Lines with eight and ten syllables are already the most popular lines utilized in Western poetry, so seeing them in a new form is almost nostalgic in a way.
The lack of meter (at least in the English sense of the word) makes the form feel deceptively similar to rhymed free verse.
This should allow you a comfortable amount of room to work on the rhymes, especially since you can use the third line to contextualize the lines above it and set up a turn into the next verse.
As for extending the poem, my advice would be not to go into the form with any predetermined length in mind.
Write the first verse as you normally would, letting it lead you wherever it does, then decide based on that whether you need a next verse or not.
Are there feelings or thoughts you still need to touch on?
The tripadi is structurally quite simple but that also gives you the room to add whatever complexities you want to add to it safely.
This is a great place to flex with techniques like alliteration, anaphora, metaphor, imagery, personification, etc.
One tremendous advantage to poems that have less stringent requirements is that they leave you with some room to grow as a poet and spread your wings across the page.
A basic tripadi with no special flourishes is fairly simple to write, but what can you turn your tripadi into that’s unique to you?
Ambition aside, this is also a nice form to just tinker with on a rainy day.
Poets get bored too, after all.

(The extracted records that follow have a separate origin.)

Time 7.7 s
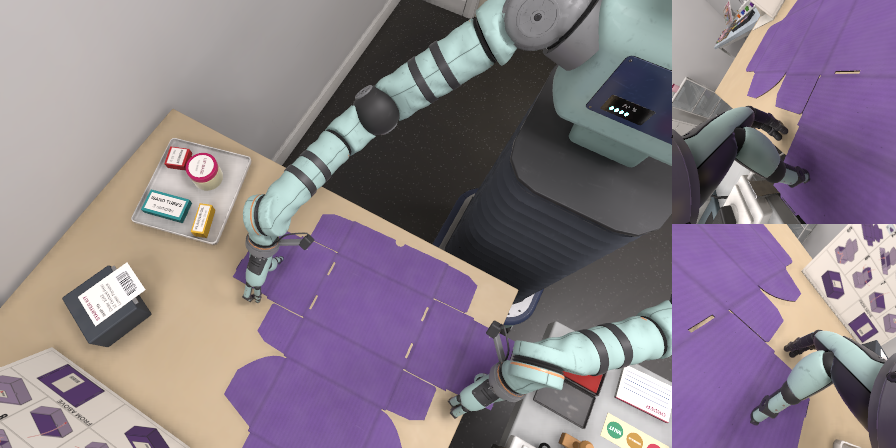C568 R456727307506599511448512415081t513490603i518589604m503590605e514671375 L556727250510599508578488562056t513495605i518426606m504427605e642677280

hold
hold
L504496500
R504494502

Do keep in mind that the last section of each stanza needs to be especially strong.
It needs to have enough impact, either through imagery or through emotionally charged keywords, to stand strong on its own since it will be expected to defy the rhyme scheme leading up to it.
Assonance, consonance, and internal rhyme can be excellent ways to enhance this last segment.
Alternatively, you do have the option of tying it into the scheme in your own way.
Perhaps you’ll have the end of each verse in your own tripadi rhyme?
This wouldn’t be entirely true to form, but it also wouldn’t be the first time that an old form gave rise to a new variant.
I’m a little surprised that this form doesn’t appear more internationally, since it’s remarkably accessible.
I usually find that accessibility is the defining trait of popular forms, but I suppose that doesn’t necessarily hold true in every circumstance.
Perhaps the Tripadi has the potential to be widespread, but right now it just seems to be one more interesting form that might come up in conversation every now and then among scholars.